Terror Facebooka trwa! Platforma nie chce płacić podatku i wypowiada wojnę środkom masowego przekazu w Australii

Facebook logo. Obrazek ilustracyjny. Źródło: pixabay
Facebook logo. Obrazek ilustracyjny. Źródło: pixabay
REKLAMA

„Amerykański koncern cyfrowy spełnił swoją groźbę wobec Australijczyków i zablokował im możliwość zamieszczania odnośników do środków masowego przekazu” – podaje portal Kresy.pl.

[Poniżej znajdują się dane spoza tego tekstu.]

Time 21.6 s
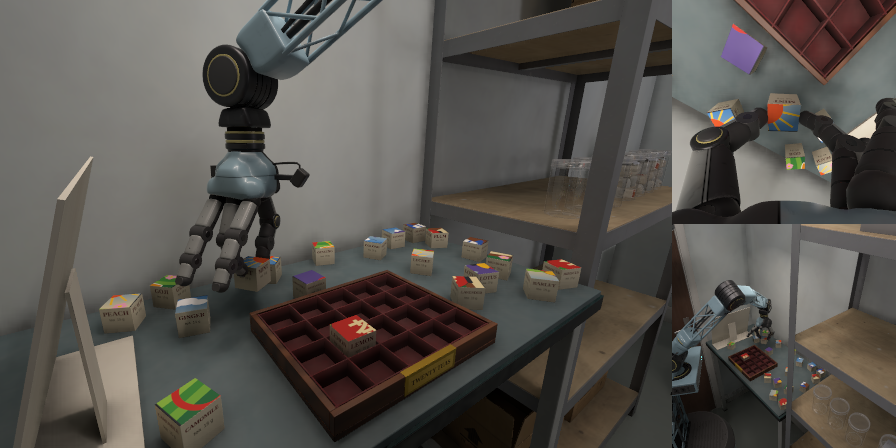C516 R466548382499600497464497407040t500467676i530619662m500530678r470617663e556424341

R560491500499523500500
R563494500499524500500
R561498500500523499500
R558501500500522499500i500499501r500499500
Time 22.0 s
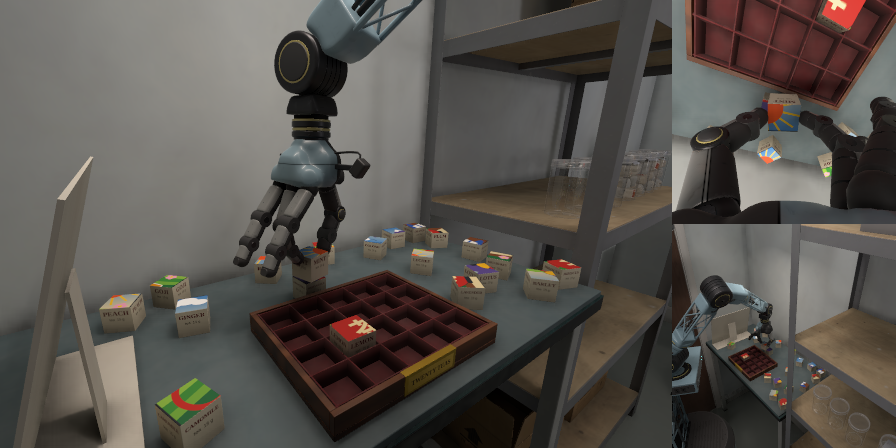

W czwartek telewizja Al Jazeera poinformowała, że użytkownicy z Australii nie mogą już zamieścić na Facebooku żadnych odnośników do portali informacyjnych. Administratorzy kont środków masowego przekazu mogli zamieszczać swoje odnośniki, jednak nie były one widoczne dla użytkowników z Australii.

Facebook już pół roku temu straszył takim rozwiązaniem, po tym jak australijski rząd rozpoczął prace nad podatkiem dla wielkich platform cyfrowych. Zakłada on naliczanie kwot za ruch użytkowników na platformach wywołany przez treści zamieszczone przez środki masowego przekazu. Politycy tłumaczą, że wielcy gracze w poważnym stopniu zachwiały przepływami na rynku reklamy, przez co tradycyjne media straciły zamówienia.

REKLAMA

„Proponowane prawo zasadniczo nie wyraża zrozumienia relacji między naszą platformą a wydawcami, którzy używają jej do udostępniania treści informacyjnych” – odpowiedział zarząd Facebooka. „Postawiło nas to przed trudnym wyborem: spróbować zastosować się do prawa, które ignoruje realia tej relacji lub wstrzymać przyzwolenie na treści informacyjne w Australii w ramach naszych usług. Z ciężkim sercem wybieramy to drugie” – napisano.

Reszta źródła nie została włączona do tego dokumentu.